I had ended up before the call questioning my knowledge of myself, second guessing every reaction in case I was overdoing it, and freaked out - in effect I was actually doing what she said I did, and reacting very strongly. Not with awareness, but just because of my emotional setting being weird. I also thought it might mean that I was reacting with more fear than I should have been, (re the core PTSD issue), but she said that she thinks that is a big part of what's behind it. So I will do the EMDR after all.

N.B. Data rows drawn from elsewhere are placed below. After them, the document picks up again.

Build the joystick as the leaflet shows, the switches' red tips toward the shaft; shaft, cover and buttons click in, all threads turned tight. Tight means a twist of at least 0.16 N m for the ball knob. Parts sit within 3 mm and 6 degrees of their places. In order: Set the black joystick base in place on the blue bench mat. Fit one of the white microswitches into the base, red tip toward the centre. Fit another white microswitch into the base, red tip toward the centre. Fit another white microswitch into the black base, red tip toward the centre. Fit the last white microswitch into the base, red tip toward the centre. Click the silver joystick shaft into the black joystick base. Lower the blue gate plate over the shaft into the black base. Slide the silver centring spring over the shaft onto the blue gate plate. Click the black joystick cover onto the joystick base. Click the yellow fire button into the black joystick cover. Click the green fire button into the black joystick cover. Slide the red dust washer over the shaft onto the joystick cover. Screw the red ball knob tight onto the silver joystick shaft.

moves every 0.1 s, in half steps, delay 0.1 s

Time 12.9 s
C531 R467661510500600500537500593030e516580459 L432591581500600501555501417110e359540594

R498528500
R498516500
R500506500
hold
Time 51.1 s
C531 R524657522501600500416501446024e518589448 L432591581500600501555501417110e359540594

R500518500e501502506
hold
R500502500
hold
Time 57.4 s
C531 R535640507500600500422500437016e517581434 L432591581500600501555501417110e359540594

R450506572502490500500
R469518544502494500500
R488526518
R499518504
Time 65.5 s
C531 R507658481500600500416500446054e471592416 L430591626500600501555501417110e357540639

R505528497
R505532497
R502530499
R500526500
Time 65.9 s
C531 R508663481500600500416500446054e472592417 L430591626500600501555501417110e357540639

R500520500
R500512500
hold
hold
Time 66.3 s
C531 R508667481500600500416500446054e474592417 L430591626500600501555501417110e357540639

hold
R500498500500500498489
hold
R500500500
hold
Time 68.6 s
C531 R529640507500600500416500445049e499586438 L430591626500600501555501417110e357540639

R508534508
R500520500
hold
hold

Perhaps I am too keenly looking for signs of negative reactions or rejection. There was a lot of that in my childhood, and I probably am too sensitive to it.

Lol Scout - evening out our emotional responses would be good if we could only manage it!

I do feel like such a boofhead. It was doing my head in, but I feel a lot better than I did. Thanks to all of you.
 
Perhaps I am too keenly looking for signs of negative reactions or rejection. There was a lot of that in my childhood, and I probably am too sensitive to it.

macca, I think that comment shows a lot of insight. I'm glad you sent the text and had the conversation I'm also glad your t called you. I think that shows concern and awareness on her part. Sometimes, in the learning process, I think we actually have to confront things like this to learn how to work through them. Sounds to me like you've done that. Glad you're feeling better, good luck with the EMDR!